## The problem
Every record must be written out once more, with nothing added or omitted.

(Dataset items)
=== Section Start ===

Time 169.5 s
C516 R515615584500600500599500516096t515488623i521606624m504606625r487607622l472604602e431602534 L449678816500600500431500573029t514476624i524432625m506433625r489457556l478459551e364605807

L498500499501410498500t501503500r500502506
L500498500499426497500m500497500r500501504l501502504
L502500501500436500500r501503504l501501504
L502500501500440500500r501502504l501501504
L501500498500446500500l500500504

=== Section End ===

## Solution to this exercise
Time 169.5 s
C516 R515615584500600500599500516096t515488623i521606624m504606625r487607622l472604602e431602534 L449678816500600500431500573029t514476624i524432625m506433625r489457556l478459551e364605807

L498500499501410498500t501503500r500502506
L500498500499426497500m500497500r500501504l501502504
L502500501500436500500r501503504l501501504
L502500501500440500500r501502504l501501504
L501500498500446500500l500500504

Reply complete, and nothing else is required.